A few moments later, the direction to brace for landing came.
"It was an amazing piece of airmanship," said Peter Goelz, a former NTSB managing director.
 
This is the third time since 1989 a US Airways flight departing from LaGuardia has ended up in an area river.
 
good thing no one was hurt...
 




It was so cold that day. I can't believe nobody got hypothermia from the water.
 
It was so cold that day. I can't believe nobody got hypothermia from the water.

i believe some old people did go to the hospital for that...?
 
I should have said I can't believe nobody died from hypothermia.
 
I have a friend who saw the plane glide just over the George Washington Bridge. It'd have been a lot more problematic had it collided.

How can people now argue against the extermination of all birds?
 
I don't see how annihilating Penguins would help save airplanes.


There are safety measures in place that should make collisions with birds of less than 4 lbs harmless. Small songbirds need not be killed (well, until the collision), only larger ones like Geese, Swans, and Bald Eagles.
 
I don't see how annihilating Penguins would help save airplanes.
Means that they won't be in a position to shoot airliners down with their ion cannons, duh. :rolleyes:
 
Large birds seem to like airports because of the broad fields that surround them. Particularly in built up areas with few open places.

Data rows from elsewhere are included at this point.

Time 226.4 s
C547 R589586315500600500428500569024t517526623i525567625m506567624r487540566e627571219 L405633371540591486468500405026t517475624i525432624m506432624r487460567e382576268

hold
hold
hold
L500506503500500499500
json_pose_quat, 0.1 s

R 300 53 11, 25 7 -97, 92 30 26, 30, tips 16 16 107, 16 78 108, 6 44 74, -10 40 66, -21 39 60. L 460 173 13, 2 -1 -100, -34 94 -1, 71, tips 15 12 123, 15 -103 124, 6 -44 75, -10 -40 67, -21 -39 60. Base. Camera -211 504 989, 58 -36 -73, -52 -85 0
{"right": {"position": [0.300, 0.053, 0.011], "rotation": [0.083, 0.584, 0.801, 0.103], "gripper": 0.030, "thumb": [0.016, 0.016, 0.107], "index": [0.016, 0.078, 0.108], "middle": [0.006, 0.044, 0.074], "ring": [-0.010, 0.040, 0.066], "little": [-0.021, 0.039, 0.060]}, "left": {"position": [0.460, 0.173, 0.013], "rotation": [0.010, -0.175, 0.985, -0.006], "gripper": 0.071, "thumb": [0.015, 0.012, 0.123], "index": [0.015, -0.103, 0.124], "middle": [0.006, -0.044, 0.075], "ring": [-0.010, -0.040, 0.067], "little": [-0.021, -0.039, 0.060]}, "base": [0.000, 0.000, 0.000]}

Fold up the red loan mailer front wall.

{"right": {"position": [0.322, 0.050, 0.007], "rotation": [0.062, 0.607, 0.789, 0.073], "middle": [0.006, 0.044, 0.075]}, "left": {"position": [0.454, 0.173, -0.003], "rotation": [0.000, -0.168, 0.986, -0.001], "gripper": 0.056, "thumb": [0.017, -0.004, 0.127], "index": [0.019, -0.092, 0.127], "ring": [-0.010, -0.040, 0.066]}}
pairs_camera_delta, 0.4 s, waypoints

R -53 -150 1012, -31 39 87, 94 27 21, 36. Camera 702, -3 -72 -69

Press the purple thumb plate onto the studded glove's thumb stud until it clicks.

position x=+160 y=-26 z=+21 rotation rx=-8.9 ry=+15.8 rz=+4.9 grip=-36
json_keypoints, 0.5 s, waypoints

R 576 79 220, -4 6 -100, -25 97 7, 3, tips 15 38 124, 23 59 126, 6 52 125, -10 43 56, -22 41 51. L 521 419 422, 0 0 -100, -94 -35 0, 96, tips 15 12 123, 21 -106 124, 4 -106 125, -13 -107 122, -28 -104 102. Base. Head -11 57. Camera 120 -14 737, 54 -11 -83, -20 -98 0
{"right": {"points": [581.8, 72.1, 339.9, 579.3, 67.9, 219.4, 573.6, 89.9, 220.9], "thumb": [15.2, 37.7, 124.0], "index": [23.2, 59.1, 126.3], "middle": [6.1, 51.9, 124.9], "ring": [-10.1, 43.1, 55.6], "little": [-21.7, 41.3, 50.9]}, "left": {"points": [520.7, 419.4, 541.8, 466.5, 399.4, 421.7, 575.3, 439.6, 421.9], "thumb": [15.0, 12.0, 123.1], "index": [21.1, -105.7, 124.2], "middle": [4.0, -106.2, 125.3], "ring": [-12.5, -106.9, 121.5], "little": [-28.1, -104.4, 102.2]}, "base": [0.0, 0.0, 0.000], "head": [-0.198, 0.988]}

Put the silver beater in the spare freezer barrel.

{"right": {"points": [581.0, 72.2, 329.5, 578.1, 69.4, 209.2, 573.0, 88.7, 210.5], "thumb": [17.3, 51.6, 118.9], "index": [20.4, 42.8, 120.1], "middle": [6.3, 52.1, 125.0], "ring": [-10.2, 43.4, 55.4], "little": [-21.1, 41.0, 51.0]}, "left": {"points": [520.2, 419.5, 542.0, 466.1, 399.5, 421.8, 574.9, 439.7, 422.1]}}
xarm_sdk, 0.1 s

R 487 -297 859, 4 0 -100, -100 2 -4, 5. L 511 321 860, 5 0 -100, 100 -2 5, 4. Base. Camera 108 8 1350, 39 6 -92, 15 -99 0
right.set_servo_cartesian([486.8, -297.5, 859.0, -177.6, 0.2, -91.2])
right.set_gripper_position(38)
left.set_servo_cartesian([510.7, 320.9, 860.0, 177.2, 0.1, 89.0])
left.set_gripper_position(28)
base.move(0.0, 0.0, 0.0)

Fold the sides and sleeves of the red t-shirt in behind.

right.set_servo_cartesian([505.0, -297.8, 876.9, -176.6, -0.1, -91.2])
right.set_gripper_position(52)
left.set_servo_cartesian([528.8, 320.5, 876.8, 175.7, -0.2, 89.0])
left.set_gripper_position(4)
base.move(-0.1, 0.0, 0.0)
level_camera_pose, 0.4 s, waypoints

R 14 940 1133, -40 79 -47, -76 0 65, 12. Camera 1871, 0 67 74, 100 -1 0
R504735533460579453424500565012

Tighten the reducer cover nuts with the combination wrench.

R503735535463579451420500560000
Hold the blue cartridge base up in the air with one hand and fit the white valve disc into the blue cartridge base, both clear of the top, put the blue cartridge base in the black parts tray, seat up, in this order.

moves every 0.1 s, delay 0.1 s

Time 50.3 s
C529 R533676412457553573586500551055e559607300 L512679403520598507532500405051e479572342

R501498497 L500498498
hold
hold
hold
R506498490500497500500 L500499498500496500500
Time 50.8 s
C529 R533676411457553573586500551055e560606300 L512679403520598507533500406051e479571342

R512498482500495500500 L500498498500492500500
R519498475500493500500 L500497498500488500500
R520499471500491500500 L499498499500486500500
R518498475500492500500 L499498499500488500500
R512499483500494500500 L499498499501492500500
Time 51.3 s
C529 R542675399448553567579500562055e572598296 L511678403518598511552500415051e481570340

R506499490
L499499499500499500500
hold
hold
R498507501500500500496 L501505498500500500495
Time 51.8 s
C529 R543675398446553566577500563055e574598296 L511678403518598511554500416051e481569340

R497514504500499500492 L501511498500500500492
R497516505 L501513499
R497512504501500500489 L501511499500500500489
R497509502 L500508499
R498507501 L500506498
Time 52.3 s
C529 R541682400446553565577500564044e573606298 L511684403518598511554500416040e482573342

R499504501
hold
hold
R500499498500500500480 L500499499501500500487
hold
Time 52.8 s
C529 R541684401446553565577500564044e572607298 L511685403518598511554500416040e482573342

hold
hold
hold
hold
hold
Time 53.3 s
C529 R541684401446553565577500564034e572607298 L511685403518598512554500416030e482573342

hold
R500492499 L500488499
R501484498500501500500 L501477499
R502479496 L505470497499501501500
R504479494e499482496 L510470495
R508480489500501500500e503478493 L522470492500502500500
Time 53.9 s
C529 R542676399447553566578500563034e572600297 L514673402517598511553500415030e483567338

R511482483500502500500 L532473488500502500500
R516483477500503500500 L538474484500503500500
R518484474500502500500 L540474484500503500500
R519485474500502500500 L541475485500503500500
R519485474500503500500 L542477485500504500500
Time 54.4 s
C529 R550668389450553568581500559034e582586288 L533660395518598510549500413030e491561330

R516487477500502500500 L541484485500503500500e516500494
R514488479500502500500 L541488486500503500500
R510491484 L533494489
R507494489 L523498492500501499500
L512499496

There are many efforts to keep them away, but they tend to not work all that well :p
 
They should invent one of those noise emitting things to scare birds away from planes. Like the ones they use to stop teenagers from congregating in public and being a threat to society.
 
They should invent one of those noise emitting things to scare birds away from planes. Like the ones they use to stop teenagers from congregating in public and being a threat to society.

The plane is noisy enough as it is. The problem, from my understanding is that planes are simply way too fast for the bird to realize what's going on. When the bird wants to turn its head towards the noise, it's already dead.

Great job on the pilot's part. :thumbsup:
 
They should invent one of those noise emitting things to scare birds away from planes. Like the ones they use to stop teenagers from congregating in public and being a threat to society.

it's been tried. The birds get used to it. :crazyeye: They use random patterns of noise. The birds learn to turn it out, because it doesn't harm them. They have men walk around with shotguns loaded with blanks, anywhere the men are not, the birds come back. They have dogs chase the birds off, same result.

This is an ongoing problem that effects any place that has large migratory birds and airports. No one has a solution for it yet. And they do try, because loosing an aircraft is a very expensive proposition. And some people do get killed. Had that pilot not had a river in just the right place, everyone on the plane could have died. Had New York not had a lot of river traffic in that area, at least some of those people could have drowned or suffered critical hypothermia before being pulled out.

It was a very near and lucky thing, as well as demonstrating a lot of skill.

The jet engine manufacturers use cannons to fire frozen turkeys at those engines to simulate bird strikes and try to toughen the engine up to survive that sort of thing. But as you can see, their results are not foolproof.
 
Is anyone else a little irritated by the use of the word "miracle"? Shouldn't the credit be going to the incredibly skilled pilot rather than Jesus?